Minha filosofia de investimentos é de longo prazo. Analiso empresas de maneira profunda e estabeleço preços de entrada e de saída baseados no valor intrínseco de cada companhia. Como já disse aqui, cada value investor interpreta dados e tira conclusões à sua maneira, o que faz do processo de investimentos tanto uma ciência quanto uma arte. O value investor tradicional rejeita a teoria da diversificação – prefere buscar retornos extraordinários com uma quantidade relativamente baixa de ativos que ele pensa conhecer tão bem ou melhor que a própria administração da companhia.

Sendo assim, todo value investor está exposto a um viés cognitivo perigosíssimo: o excesso de confiança. Nos estudos de finanças comportamentais, overconfidence é a tendência de considerar infalíveis nossas conclusões, especialmente em situações de risco ou quando temos de enfrentar problemas de alta complexidade.

Esse excesso de confiança, em geral, vem associado ao que se chama de viés confirmatório, o conceito de descartar as informações que divergem da nossa tese e considerar apenas aquelas que a reforçam. O viés confirmatório é o que transforma as redes sociais em máquinas de radicalização de opiniões, pois seus algoritmos buscam exatamente juntar pessoas que pensam da mesma maneira e “eliminar” pessoas que pensam diferente. Esse é um dos motivos pelos quais evito, a todo custo, participar delas.

A maneira de driblar essas armadilhas é, na minha opinião, ter sempre algum medo de estar errado. Em tempos de Covid-19, onde tudo é incerto e frases como “sem precedentes”, “nunca visto” e “primeira vez da história” deixaram de ser clichês ou exageros semânticos, é obrigação de qualquer gestor de recursos ter medo em algum grau.

Nas ultimas 12 semanas pude identificar três tipos de investidores: os que anteviram o tamanho da encrenca desde janeiro, tiveram medo e reduziram risco antes dela; os que, mesmo tendo sido pegos de surpresa, tiveram medo e reagiram rapidamente, mudando a filosofia de investimentos já nos primeiros dias da crise; e os que estão posicionados para o que vai acontecer nos próximos anos, com um pouco de medo.

A quem anteviu o que iria acontecer, meus sinceros cumprimentos. Foram poucos. Passei bastante longe e, infelizmente, apesar de estar errado, não tive medo. Deveria ter tido. Àqueles que reagiram rapidamente, também tiro o chapéu. Rolaram suas posições para ativos representativos do misery trade: ações que se destacam em tempos de Covid-19, como Amazon, Netflix, Wal-Mart, Peloton. Apesar de ter ajustado o risco do portfolio com o aumento da volatilidade, não estou nesse grupo. Não há qualquer embasamento de valor que justifique comprar essas empresas aos múltiplos que estão negociando, pré ou pós-Covid-19.

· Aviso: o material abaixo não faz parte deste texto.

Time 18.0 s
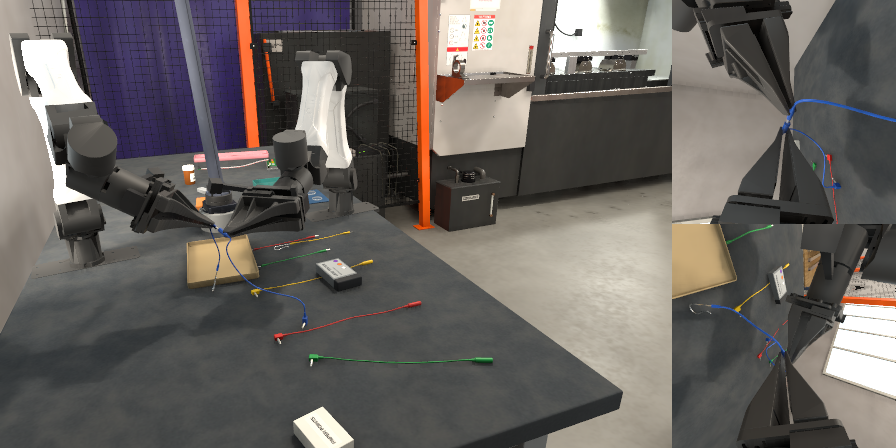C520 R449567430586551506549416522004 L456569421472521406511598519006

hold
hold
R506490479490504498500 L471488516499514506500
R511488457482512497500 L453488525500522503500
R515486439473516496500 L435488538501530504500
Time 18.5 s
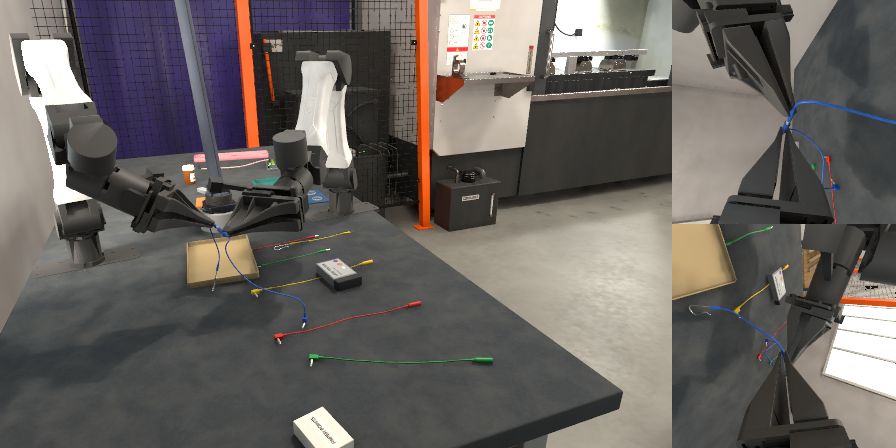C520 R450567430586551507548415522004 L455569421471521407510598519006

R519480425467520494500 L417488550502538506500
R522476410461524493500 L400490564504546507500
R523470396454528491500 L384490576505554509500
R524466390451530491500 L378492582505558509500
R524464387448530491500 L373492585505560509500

Estou no terceiro grupo: o dos investidores posicionados para o que vai acontecer nos próximos anos, com um pouco de medo. Estou de olho em grandes bancos americanos, varejistas selecionados a dedo e empresas de tecnologia e serviços de classe mundial, todos com capital e caixa de sobra, prontos para se beneficiarem de uma retomada. O reflexo do medo está no tamanho da tomada de risco: a essência das posições muda pouco, mas o tamanho da aposta é menor, ajustado à volatilidade. Assim manda a gestão prudente de riscos.

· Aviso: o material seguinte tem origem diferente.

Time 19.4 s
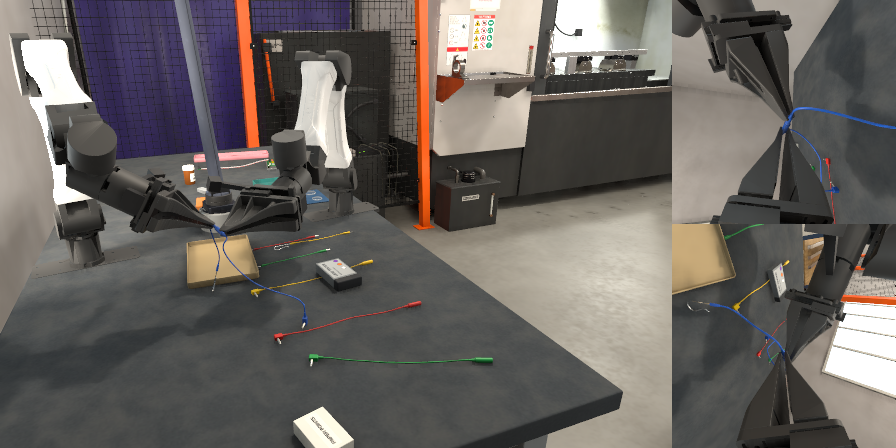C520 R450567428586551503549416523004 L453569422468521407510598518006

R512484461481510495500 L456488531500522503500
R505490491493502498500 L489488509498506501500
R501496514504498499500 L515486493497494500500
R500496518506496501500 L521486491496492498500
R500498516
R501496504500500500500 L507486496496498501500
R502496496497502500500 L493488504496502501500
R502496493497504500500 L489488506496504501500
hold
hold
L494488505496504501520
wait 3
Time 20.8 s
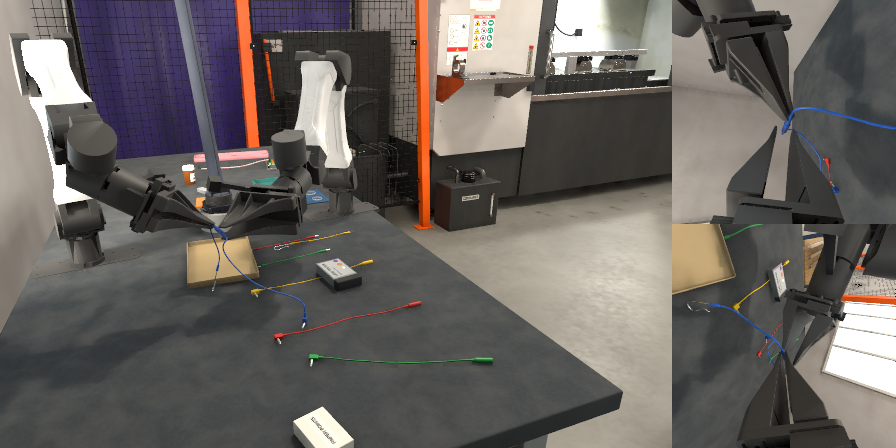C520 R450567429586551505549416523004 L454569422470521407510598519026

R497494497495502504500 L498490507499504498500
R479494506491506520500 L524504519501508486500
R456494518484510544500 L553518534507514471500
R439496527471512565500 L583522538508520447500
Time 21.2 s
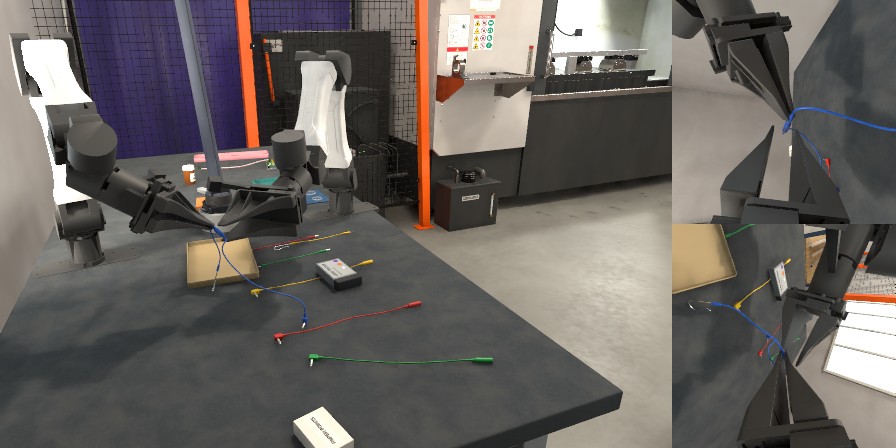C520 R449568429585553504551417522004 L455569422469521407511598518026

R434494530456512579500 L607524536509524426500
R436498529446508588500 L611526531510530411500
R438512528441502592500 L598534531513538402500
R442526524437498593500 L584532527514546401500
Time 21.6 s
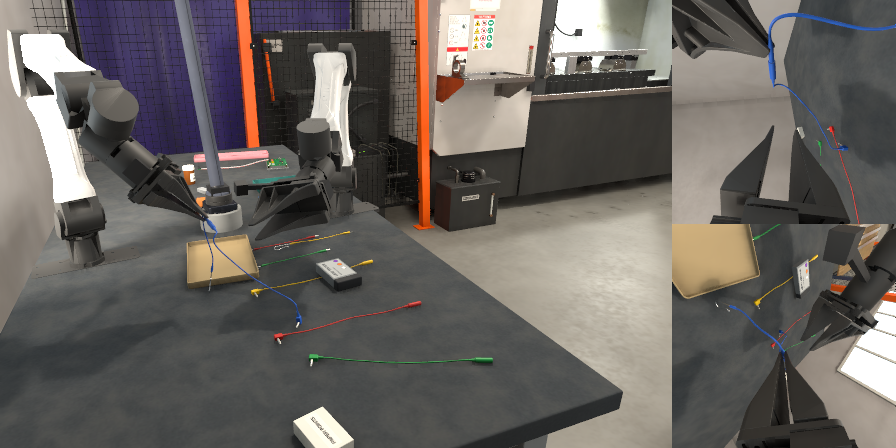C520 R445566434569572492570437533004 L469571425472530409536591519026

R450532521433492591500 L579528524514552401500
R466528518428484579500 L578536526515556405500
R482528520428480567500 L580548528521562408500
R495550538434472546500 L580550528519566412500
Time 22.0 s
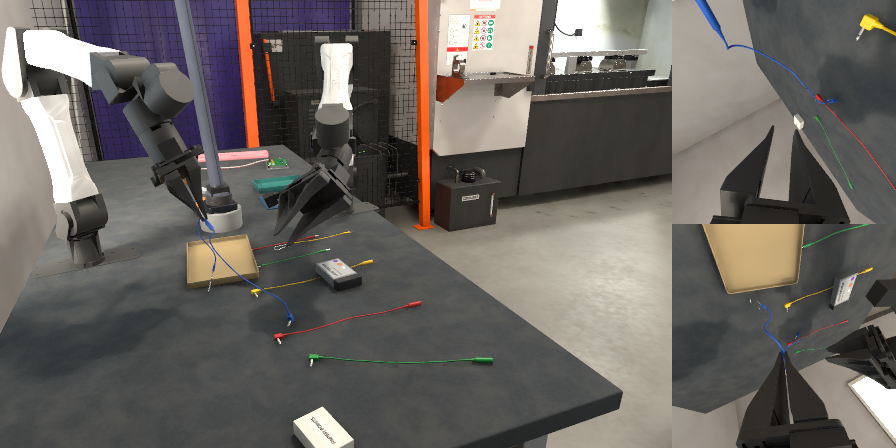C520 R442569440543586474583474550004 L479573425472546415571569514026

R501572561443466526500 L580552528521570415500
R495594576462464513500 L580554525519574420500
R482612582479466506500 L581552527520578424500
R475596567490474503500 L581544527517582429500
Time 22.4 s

Em geral, o processo de seleção de investimentos de um value investor, minucioso como é, protege o portfólio de perdas permanentes. Eventos de grande correção de preços de mercado, como o que estamos vivendo, permitem que se invista menos capital para obter o mesmo tipo de retorno relativo. Para quem vencer o medo, entretanto, é uma oportunidade de investir mais capital e obter retornos absolutos ainda maiores no longo prazo. Na minha opinião, ainda não está na hora de enfrentar esse inimigo – este momento ainda está por chegar. Por enquanto, a gestão de riscos prevalece. Um pouco de medo não faz mal a ninguém.